The film can’t be dismissed as distasteful or blasphemous—since it treats the gravity of a papal election with respect and accurately portrays the ancient rituals and contemporary problems facing today’s Catholic Church.
Rave reviews
Both the Vatican newspaper L’Osservatore Romano and the Avvenire daily of the Italian bishops conference gave “Conclave” rave reviews.
Granted, those reviews were published before Francis entered the hospital Feb. 14 with a complex lung infection that has taken him out of commission for the longest time of his 12-year papacy.
It’s unclear if the newspapers would have published them after Francis’ health took such a dire turn. That’s even more the case since it’s clear from the opening scenes in the Vatican’s modern Santa Marta hotel where Francis lives that “Conclave’s” fictional dead pope is modeled after the real-life current one.
Sensitive moment
Director Edward Berger’s adaptation of the Robert Harris novel, starring Ralph Fiennes as the dean of the College of Cardinals, has been nominated for eight Academy Awards, including Best Picture.
Harris is well aware of the sensitivity of the moment. But he is adamant against trying to milk the moment for publicity.
To recap: the film opens with the death of the pope and turns around the political maneuvering and manipulations behind the election of his successor.
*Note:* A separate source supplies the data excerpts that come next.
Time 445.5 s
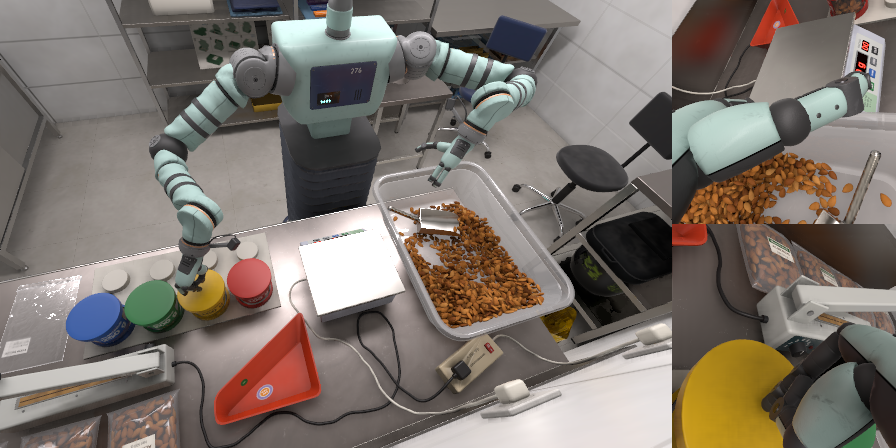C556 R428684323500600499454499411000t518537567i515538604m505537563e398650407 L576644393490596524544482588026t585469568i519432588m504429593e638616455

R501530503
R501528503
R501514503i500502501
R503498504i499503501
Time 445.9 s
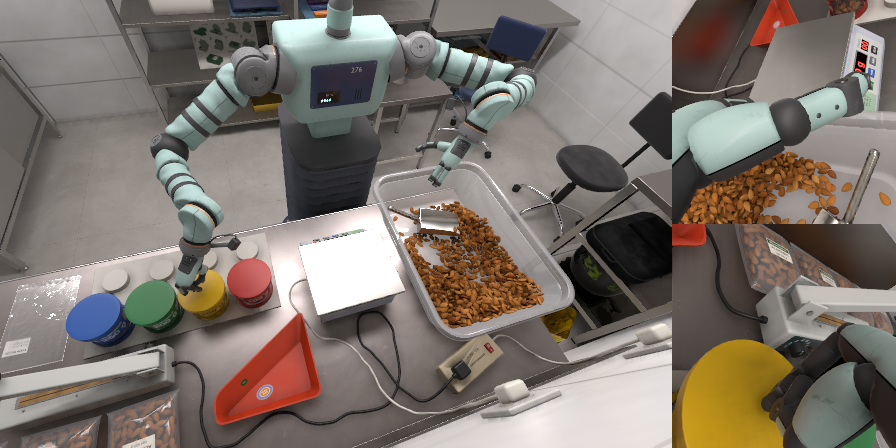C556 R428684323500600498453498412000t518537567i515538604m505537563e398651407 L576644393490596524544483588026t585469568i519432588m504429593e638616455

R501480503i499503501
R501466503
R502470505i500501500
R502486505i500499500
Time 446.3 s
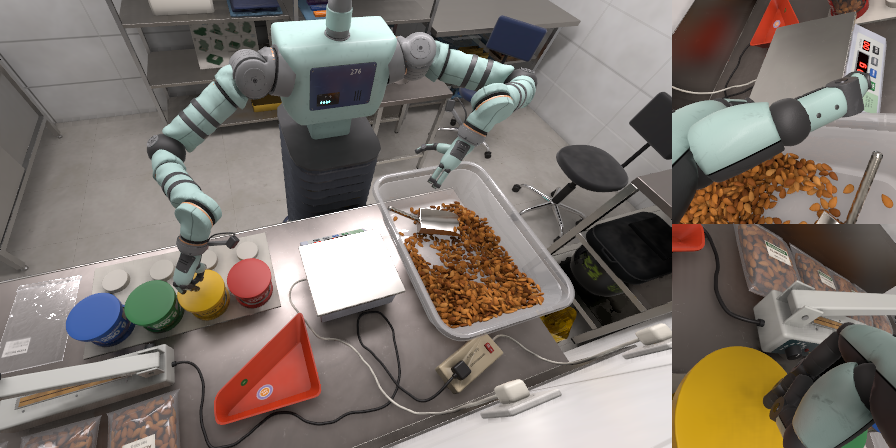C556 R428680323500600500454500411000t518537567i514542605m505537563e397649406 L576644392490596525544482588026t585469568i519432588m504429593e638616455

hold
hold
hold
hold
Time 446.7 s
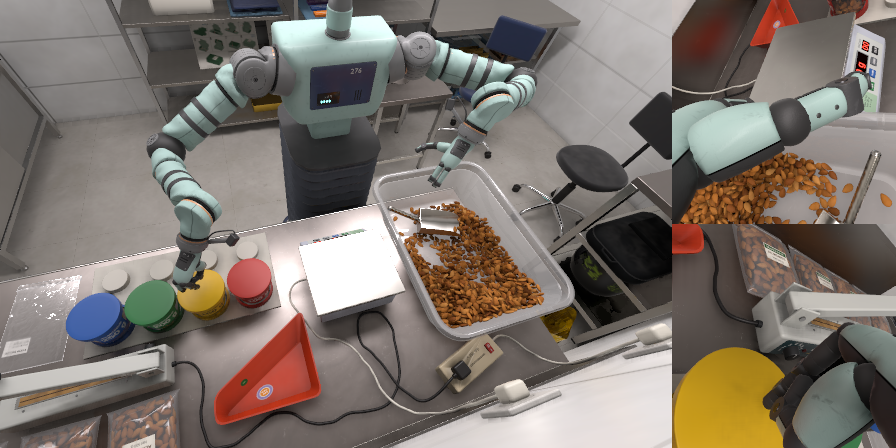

Cardinal Thomas Lawrence (Fiennes) is dean of the College of Cardinals, who must organize the conclave amid his own crisis of faith.
“I’ve been refusing all requests to talk about it and a future conclave because I think that’s in extreme bad taste,” Harris told The Associated Press (AP). “I really hope he’s got some more years yet.”
Pope Francis suffered a setback on Friday, after he inhaled vomit during a coughing fit and required noninvasive mechanical ventilation to breathe. (See related story in World, Page A8)
Creative liberties
All this has made “Conclave” the film a bit too close for comfort in more ways than one for anyone following Francis’ plight and concerned about what it means for the Catholic Church.
Massimo Faggioli, theologian at Villanova University, said the film was “sadly effective” in illustrating the institutional instability that the Catholic Church is going through now, as well as the ease with which a single act or allegation of misconduct can ruin someone.
For sure Berger takes some creative liberties. Cardinal Lawrence, for example, would have been excommunicated two or possibly three times for his efforts to navigate the intrigue, given the ban on communications with the outside world during a conclave and canon laws governing the seal of the confessional and the sealing of the papal apartments after a pope has died.
But this is Hollywood, and His Eminence can be forgiven.